16) The foregoing facts do not present a triable issue that Hillseth or Epson violated Penal Code section 631 (section 631). Section 631 essentially proscribes (1) tapping telephone lines, (2) making unauthorized connections with them, or (3) reading or attempting to learn the contents of a communication, without consent of all parties or in any unauthorized manner, while it is passing over a wire or is being sent from or received at any place in California. (631, subd. (a); Roaers v. Ulrich (1975) 52 Cal.App.3d 894, 898; see Ribas v. Clark (1985) 38 Cal.3d 355, 359-360.). [FN4] Neither plaintiff's nor Hillseth's declarations reflected any tapping or unauthorized connection with a telephone line; the only such line in question -- if any -- was MCI's outside transmission line. And as to the third prohibition, downloading of messages into storage by Epson's computer software did not constitute reading them or attempting to learn their contents. (See Rogers v. Ulrich, supra, at p. 898; cf. People v. Wilson (1971) 17 Cal.App.3d 598, 603.)
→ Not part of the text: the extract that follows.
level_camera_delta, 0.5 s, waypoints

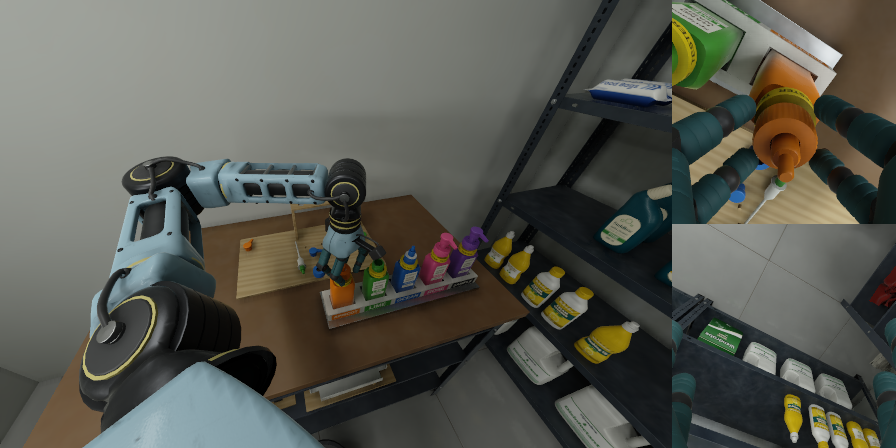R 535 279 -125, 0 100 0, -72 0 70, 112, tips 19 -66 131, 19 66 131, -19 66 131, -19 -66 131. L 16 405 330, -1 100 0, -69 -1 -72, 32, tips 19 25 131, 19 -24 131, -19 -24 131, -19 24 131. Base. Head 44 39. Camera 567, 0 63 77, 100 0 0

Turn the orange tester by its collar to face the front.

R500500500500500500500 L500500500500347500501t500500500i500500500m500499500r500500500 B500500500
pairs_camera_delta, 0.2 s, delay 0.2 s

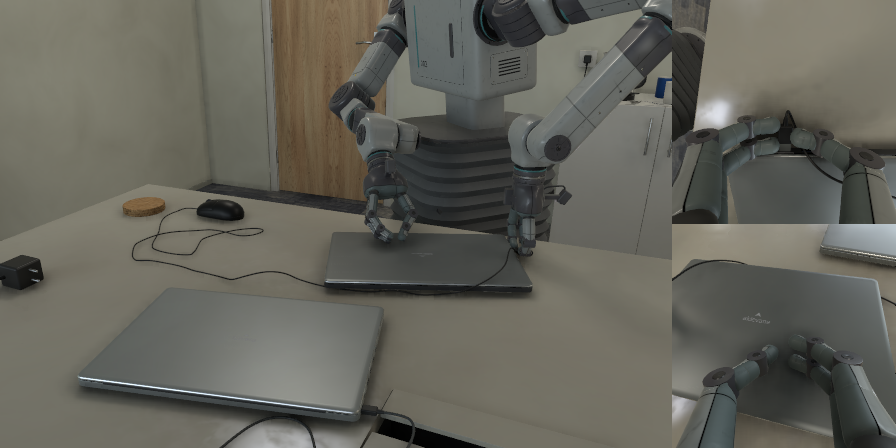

FN4. Section 631 was repealed and reenacted without substantive change effective January 1, 1994. The version applicable to the events in suit has been noted for its ambiguity. (E.g., Warden v. Kahn (1979) 99 Cal.App.3d 805, 811.)
17) Plaintiff also sought to bring her complaint about the downloading within other public policy sources. None of these applied either. Penal Code section 632, subdivision (a) prohibits eavesdropping on or recording confidential communications, as defined in Penal Code section 632, subdivision (c), by means of any electronic amplifying or recording device. We do not construe the latter subdivision as rendering e-mail messages sent or received as part of Epson's business .confidential. as to Epson itself. (Cf. People v. Soles (1977) 68 Cal.App.3d 418, 421.) Moreover, Penal Code section 630 and Article I, section 1 of the California Constitution, which more generally declare rights of privacy, cannot reasonably be read to protect against business place conduct that does not violate the particular proscriptions of the adjacent Invasion of Privacy Act sections.
18) Plaintiff's first cause of action therefore was properly subject to summary adjudication. Epson having sought such adjudication as well as summary judgment, we may and shall direct entry of a corresponding order. (See White Motor Corp. v. Teresinski (1989) 214 Cal.App.3d 754, 764, fn. 17.)
19) The judgment is reversed. On remand, the trial court shall enter a new order (a) summarily adjudicating that plaintiff's first cause of action has no merit and (b) denying defendant's motion for summary judgment, etc., in all other respects. The parties shall bear their own costs.